Anthropic Says New Claude Opus 4.8 Catches 4 Times More Of Its Errors

Anthropic released Claude Opus 4.8 on Thursday, pitching the upgraded model as more honest and less prone to inventing facts than the version it replaces.

Key Points:

Anthropic shipped Claude Opus 4.8 on Thursday, calling honesty its standout gain.

The model is roughly four times less likely to let code flaws slip past, the company says.

Fast mode now runs 2.5 times faster and costs three times less than before.

Anthropic Pitches Opus 4.8 Honesty

The company unveiled the model on Thursday, framing it as a steady build on Opus 4.7 rather than a reinvention, with most benchmark scores creeping up only slightly. On the SWE-Bench Pro coding test, it scored 69.2%, up from 64.3% for the prior version and ahead of OpenAI's GPT-5.5, which managed 58.6%.

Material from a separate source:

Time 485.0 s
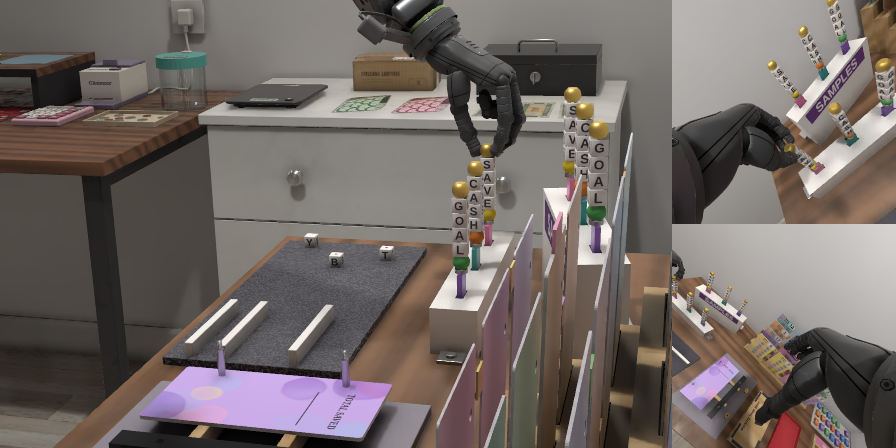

Honesty drew the spotlight. Anthropic says AI models often jump to conclusions, claiming progress on thin evidence, and that early testers found 4.8 quicker to admit doubt during long, unattended tasks. Its tests indicated the model is about four times less likely than 4.7 to let coding flaws slip past unremarked.

The upgrade shipped with fresh controls, including a setting that lets users dial how hard the model works on a task, now available on every plan. Anthropic also cut the price of fast mode, where the model runs at 2.5 times normal speed, to a third of what earlier models charged.

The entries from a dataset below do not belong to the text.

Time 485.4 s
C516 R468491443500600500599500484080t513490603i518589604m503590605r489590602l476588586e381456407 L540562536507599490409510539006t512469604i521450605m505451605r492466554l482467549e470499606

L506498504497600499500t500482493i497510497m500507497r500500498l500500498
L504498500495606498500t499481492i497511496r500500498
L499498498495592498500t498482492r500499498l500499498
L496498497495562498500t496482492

Also Read: Kalshi Wins CFTC Approval For First U.S. Bitcoin Perpetual Futures

Pritchard Backs Opus 4.8 Judgment

Tom Pritchard, a staff engineer at Shopify, told Anthropic the coding version shows far better judgment. He said the model "asks the right questions, catches its own mistakes," and pushes back when a plan looks weak. For teams burned by AI agents that wiped live production databases, that kind of promise may carry real weight.

Not everyone was convinced.

On Reddit, many users doubted the benchmark charts, summing up the mood as nobody trusting them, while others feared losing the older Opus 4.6 they still preferred for daily work.

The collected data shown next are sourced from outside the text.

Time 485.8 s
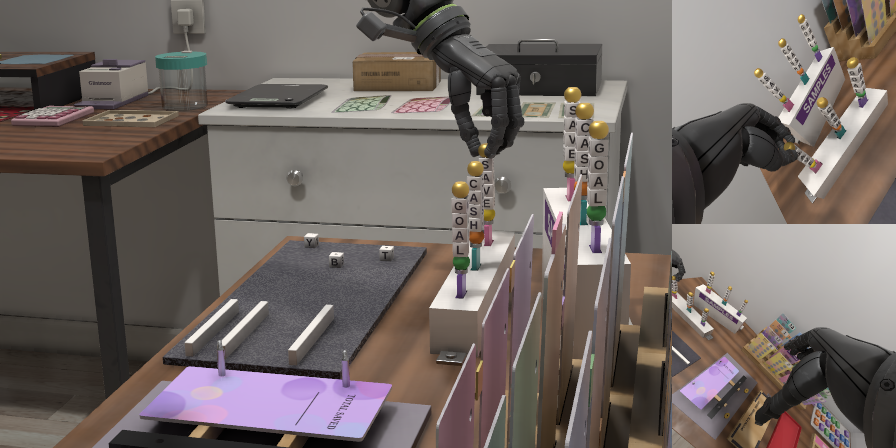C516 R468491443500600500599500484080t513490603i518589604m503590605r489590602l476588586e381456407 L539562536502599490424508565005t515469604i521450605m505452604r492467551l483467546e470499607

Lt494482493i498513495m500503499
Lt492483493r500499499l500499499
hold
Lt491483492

Opus 4.8 Caps Anthropic Surge

The launch arrived at a heady moment for the lab. Anthropic's valuation has climbed past OpenAI's near $965 billion mark after a fresh round that ranked among the largest in tech. Investors widely expect the company to pursue a public listing later this year.

The release also capped a fast run of upgrades, with Opus 4.7 reaching users barely a month earlier under its own cloud of benchmark doubt. Anthropic has since teased Mythos, a far more powerful model it is holding back from the public over cybersecurity concerns.